第2章 第1話
『そ、壮馬さんがどうしてここに…!?』
はっと我に帰り、ベンチから立ち上がって壮馬さんと向き合う。
やばい、動揺しすぎて字が雑になってしまった…。
「ん〜…、優愛に会いたくなっちゃったから、かな…」
「…っ!」
目を細めてゆるりと口角をあげ、そう言う壮馬さんはどこか色っぽくて、胸がドキリと高鳴った。

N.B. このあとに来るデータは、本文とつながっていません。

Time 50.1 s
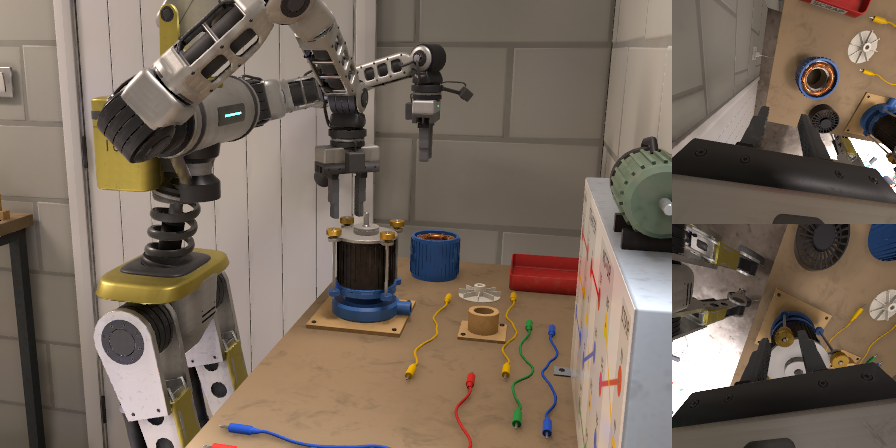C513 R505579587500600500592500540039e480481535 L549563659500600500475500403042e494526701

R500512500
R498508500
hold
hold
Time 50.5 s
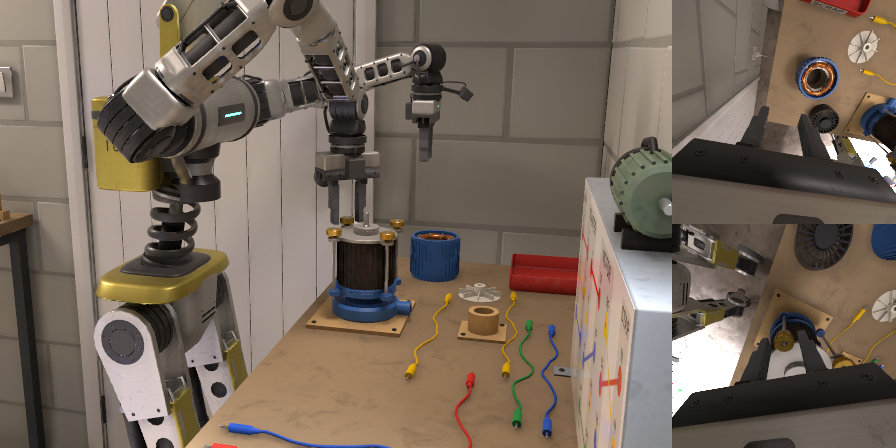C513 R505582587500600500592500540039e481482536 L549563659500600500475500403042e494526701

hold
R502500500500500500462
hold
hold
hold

しかし、その直後笑顔こそ崩さなかったが、雰囲気が少し不服そうな感じになってしまった。
「……??」
「…名前。"さん"に戻ってるよ」
「……!!」
そういえばそうだった…!!
『ご、ごめんなさい!!やっぱり慣れなくて』
本当に申し訳ない…!と思っていると、するりと手が私の頬を優しく撫でる。
「じゃあ、いっぱい練習しなくちゃね」
「……???」
練習、とは一体なんだろうか。と頭の中にはてなマークが浮かんだ。
「“壮馬くん”って口でぱくぱく動かしてよ」
「!!!!」
「ね、ほら……」
頬を撫でていた手はゆっくりと輪郭を伝い、私の唇へと移動する。
そして、急かすように親指が唇をなぞる。
「……ッ、」
恥ずかしさと緊張で唇が震えてしまう。
それでも…
それでも、名前を呼びたい。
「…〜〜っ」
“壮馬くん”
「!……もう1回」
“壮馬くん”
「うん、もう1回」
“そ、壮馬…くん”
「うん、……うん」
すると、壮馬くんは優しく私を抱きしめた。
そしてその綺麗な声が私の耳を支配した。
「聞こえる…。俺には聞こえるよ、優愛の声が」
“聞こえる”
ばっ!と勢いよく壮馬くんに離れて目を見つめる。
“本当に?”
「ほんと」
“嘘じゃない?”
「嘘じゃない」
込み上げる。
色々な感情が。
それが涙になって溶けていく。
ああ、あなたは、
私の心を溶かす春の陽だまりだ。